Il Il Teatro divenne nel 1927 Ente autonomo.
Sostanzialmente risparmiato, pur se danneggiato in alcune sue strutture, dagli eventi bellici, il San Carlo venne requisito dalle autorità militari inglesi nell’ottobre del 1943.

Gli spettacoli ripresero il 26 dicembre di quell’anno, destinati alle truppe alleate.
I civili potevano accedervi, ma soltanto in galleria e in loggione.
L’occupazione durò fino al 1946.

Ripristinato l’ente autonomo nel 1948 il San Carlo riprese rapidamente la sua posizione di preminenza fra le istituzioni musicali europeee.
Presenti sul suo podio direttori di grande prestigio, come Gui, Mitropoulos, Karajan e Bernstein.
Il San Carlo è stato il primo teatro italiano a recarsi in tournèe all’estero dopo la guerra, al Covent Garden di Londra nel 1946. Nel 1951 ha partecipato al Festival di Salisburgo, passando quindi all’Opèra di Parigi nel 1956.
Il Teatro sorge a ridosso del lato nord del Palazzo reale. I due edifici sono collegati da una porta, accessibile del palco reale. Il passaggio fu pensato perchè il Re potesse recarsi agli spettacoli senza essere costretto ad uscire dal palazzo.
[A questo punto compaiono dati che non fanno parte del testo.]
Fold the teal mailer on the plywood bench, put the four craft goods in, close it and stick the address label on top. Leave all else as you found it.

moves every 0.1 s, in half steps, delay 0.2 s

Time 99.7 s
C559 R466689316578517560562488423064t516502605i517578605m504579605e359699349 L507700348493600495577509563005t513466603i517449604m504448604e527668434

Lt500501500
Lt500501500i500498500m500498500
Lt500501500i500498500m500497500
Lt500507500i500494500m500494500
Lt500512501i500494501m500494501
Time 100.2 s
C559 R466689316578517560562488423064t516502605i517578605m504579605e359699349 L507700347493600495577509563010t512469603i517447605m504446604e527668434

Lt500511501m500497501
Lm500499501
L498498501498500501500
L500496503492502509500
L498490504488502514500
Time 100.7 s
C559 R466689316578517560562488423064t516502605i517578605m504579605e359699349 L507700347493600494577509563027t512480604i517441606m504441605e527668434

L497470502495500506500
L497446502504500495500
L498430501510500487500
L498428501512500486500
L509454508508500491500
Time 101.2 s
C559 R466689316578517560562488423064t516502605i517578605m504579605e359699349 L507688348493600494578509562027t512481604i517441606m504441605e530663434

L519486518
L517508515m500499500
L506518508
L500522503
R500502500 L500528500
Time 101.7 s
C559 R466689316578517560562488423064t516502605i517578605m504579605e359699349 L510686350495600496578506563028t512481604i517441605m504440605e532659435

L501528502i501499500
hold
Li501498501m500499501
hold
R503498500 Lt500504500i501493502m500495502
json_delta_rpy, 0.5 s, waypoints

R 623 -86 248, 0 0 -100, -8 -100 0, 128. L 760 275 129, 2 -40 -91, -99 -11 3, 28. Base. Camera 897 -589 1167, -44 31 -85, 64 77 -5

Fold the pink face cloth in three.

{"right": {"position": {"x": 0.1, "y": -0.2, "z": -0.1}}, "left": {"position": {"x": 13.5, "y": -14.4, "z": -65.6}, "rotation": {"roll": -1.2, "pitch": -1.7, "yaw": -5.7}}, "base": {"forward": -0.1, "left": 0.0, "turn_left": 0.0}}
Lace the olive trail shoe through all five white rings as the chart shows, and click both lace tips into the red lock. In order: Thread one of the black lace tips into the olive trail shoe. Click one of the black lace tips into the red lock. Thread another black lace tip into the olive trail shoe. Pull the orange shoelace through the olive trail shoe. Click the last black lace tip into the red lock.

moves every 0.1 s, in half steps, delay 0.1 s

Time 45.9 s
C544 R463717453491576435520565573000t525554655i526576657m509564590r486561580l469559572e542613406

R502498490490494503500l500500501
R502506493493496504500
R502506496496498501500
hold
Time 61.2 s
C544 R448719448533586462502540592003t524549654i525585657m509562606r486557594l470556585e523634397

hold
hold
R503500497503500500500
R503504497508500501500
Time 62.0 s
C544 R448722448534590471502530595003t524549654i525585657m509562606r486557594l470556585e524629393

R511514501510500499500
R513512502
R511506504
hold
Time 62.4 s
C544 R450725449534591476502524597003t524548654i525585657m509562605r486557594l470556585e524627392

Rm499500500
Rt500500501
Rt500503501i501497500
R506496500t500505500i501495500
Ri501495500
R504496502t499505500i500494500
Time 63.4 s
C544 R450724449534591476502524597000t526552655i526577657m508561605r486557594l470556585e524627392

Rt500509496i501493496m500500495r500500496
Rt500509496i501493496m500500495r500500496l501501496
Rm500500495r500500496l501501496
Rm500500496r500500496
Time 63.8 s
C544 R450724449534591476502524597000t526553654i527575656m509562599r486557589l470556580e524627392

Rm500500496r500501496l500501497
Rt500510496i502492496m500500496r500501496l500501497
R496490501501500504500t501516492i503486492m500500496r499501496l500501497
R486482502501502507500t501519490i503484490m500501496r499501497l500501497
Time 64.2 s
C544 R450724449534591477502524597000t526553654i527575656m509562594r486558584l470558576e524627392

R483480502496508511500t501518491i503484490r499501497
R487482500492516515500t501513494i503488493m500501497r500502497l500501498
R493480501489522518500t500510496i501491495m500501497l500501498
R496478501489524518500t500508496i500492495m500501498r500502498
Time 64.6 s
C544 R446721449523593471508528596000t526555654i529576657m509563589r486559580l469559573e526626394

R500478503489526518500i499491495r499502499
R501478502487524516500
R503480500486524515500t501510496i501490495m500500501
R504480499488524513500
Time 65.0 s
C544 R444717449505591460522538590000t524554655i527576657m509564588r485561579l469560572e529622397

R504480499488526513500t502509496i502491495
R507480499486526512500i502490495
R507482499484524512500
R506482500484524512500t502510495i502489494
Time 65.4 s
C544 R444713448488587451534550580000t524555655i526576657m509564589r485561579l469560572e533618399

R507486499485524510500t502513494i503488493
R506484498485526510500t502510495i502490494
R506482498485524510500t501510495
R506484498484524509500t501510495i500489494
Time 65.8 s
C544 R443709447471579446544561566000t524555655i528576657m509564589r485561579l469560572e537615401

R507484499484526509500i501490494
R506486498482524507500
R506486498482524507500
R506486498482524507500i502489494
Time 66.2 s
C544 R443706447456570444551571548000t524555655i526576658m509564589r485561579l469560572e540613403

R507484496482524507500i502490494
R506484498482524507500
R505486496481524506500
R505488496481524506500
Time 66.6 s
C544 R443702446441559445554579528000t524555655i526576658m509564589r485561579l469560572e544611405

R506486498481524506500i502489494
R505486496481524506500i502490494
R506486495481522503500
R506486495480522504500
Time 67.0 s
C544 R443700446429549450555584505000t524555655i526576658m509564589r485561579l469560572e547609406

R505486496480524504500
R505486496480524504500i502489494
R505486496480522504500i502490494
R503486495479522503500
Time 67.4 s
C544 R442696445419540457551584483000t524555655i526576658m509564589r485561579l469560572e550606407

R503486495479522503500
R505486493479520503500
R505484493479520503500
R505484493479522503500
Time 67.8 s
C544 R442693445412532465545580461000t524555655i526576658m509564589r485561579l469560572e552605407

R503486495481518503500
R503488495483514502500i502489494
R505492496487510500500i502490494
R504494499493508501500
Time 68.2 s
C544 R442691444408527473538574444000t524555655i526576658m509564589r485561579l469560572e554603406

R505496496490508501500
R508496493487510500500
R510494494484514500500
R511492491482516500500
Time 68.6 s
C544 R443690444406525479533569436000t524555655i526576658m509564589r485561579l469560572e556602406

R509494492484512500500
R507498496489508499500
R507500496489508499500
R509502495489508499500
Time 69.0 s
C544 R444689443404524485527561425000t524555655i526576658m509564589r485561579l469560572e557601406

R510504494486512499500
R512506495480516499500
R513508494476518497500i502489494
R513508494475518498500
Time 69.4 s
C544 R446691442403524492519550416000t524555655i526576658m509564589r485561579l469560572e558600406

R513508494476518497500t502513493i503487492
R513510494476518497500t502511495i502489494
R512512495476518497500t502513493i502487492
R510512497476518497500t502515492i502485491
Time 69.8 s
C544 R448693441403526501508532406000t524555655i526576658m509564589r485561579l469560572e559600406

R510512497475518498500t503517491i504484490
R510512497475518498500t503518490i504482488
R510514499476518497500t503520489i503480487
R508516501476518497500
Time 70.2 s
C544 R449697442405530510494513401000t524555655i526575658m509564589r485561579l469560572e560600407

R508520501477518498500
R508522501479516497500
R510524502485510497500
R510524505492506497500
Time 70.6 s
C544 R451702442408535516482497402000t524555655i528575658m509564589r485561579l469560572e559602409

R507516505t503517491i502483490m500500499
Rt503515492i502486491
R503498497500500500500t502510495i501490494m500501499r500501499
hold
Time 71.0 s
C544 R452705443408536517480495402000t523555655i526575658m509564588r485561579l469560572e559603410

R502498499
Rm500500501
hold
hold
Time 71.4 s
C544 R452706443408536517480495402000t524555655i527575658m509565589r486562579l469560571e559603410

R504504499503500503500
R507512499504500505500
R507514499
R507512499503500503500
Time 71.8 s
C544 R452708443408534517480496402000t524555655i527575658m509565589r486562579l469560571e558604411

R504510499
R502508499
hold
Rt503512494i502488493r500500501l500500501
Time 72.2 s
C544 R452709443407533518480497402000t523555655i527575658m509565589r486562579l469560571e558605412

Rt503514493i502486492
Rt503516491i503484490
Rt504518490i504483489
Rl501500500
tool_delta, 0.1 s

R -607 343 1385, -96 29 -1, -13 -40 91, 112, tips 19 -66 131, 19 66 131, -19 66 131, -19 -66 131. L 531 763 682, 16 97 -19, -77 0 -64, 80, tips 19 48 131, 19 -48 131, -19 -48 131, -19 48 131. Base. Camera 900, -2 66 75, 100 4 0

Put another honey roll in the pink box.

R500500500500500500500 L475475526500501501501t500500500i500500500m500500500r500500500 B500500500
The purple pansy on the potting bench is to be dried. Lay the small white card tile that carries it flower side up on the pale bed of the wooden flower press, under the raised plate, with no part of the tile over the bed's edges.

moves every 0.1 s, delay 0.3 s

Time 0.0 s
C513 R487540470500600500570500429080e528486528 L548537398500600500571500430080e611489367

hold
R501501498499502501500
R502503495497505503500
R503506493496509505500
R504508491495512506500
Accanto al Teatro San Carlo è possibile visitare anche il MeMus, che sta per Memoria e Museo, un luogo che ripercorre la storia e l’Opera lirica in generale.

Dal restauro del 2008 ad oggi, il Teatro di San Carlo di Napoli resta uno dei teatri più prestigiosi al mondo e il più antico tra quelli attualmente operanti.

Visita al San Carlo –

Nel volume “The 10 Best of Everything”, edito dal National Geographic, il Teatro di San Carlo è stato inserito tra i 10 più belli del mondo.